Although the comments made by the preparedness coordinator at the Office of Emergency Management are somewhat ridiculous when referring to measures for contingencies like a change of government in Cuba to control the crowds who would take to the streets, he nevertheless reflects the prevailing atmosphere in Florida. Apparently, that coordinator has not realized that in Cuba the crowds have really been on the streets for more than three months demanding the return of Elián, the elimination of the absurd Cuban Adjustment Act and the end of the aggressive and genocidal measures against our country outlined in the Oath of Baraguá.

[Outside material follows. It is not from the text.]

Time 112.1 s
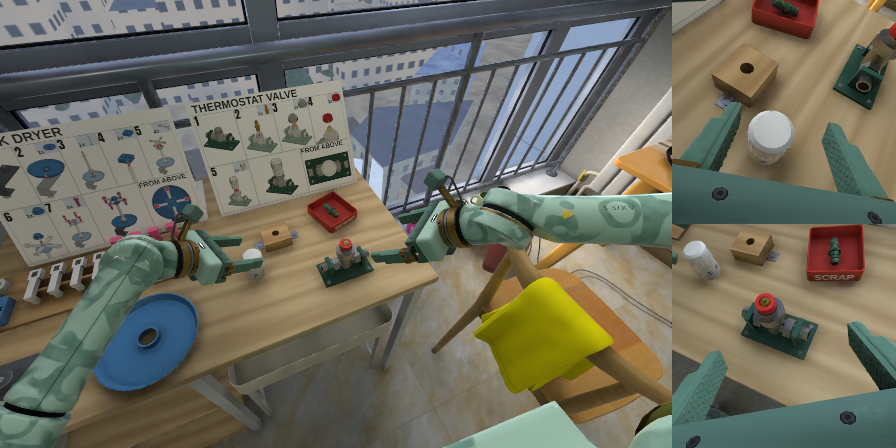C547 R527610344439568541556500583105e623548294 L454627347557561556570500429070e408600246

On the other hand, many increasingly radical opinions are heard in our own country every day, and in growing numbers, to the effect that Cuba should respond to the drawn-out kidnapping of the child and to the Cuban Adjustment Act by opening our coasts to all those who wish to take advantage of this infamous, senseless and provocative law.

There are many in Miami who believe that another Mariel or mass exodus is imminent. However, there is absolutely no evidence that Cuba has taken a single step in this direction. On the contrary, it is thanks to the special effort made by our country to keep control of its coasts, of privately owned boats and the materials to construct them, that a considerably larger number of illegal emigrants --the majority of them with criminal records and antisocial backgrounds-- have not attempted to take advantage of the privileges and pardon for any kind of crime offered by this criminal Adjustment Act.

Although it is much more difficult to protect our thousands of kilometers of coastline by intercepting speedboats that come from Florida with two or three outboard motors that can reach speeds of up to 50 miles an hour, we have captured dozens of such immigrant smugglers. And let it be said that if apprehended today they would face sentences of 30 years to life imprisonment. It is the U.S. investigation and law enforcement agencies that have failed to arrest those responsible for the violation of the American laws.

The arrival by sea of a boat carrying 14 people from Cuba, with three men and no less than five women and six children, including a four-month-old baby, is the height of provocation. Anyone can understand the anger that has built up throughout more than three months over the cruel injustice and abuse committed by kidnapping the Cuban child Elián González, submitting the case to judges who have no legal jurisdiction and no right to decide on his fate according to international legal standards, and the endless delay of his return, which has provided the kidnappers with all the time they need to alienate and destroy the mind of this defenseless child.

Naturally, this situation has increased our people’s bitterness and indignation. But it has also increased their wisdom, their political culture, their fighting spirit, their unity, their discipline, their revolutionary consciousness and their profound conviction about the justice of the line they have relentlessly pursued with exemplary tenacity and heroism against aggressions by the most powerful and aggressive empire that has ever existed.

Our people do not constitute a military or economic power; in fact, they lack wealth although they are powerful in ideas, immensely rich in experience and invulnerable in their immense morale. They know what they are doing, as they have known for the last 40 years what must be done in every circumstance. We do not want any conflicts nor are we trying to create one. We simply demand justice for our homeland and claim its right to be free and sovereign to follow its own way, to unite with all those in the world currently subjected to plunder and who for centuries have been the victims of colonization, extermination, enslavement and the most merciless exploitation.

 

 

Tireless fighters for a better world, experienced and determined: this is what we are and what we will continue to be.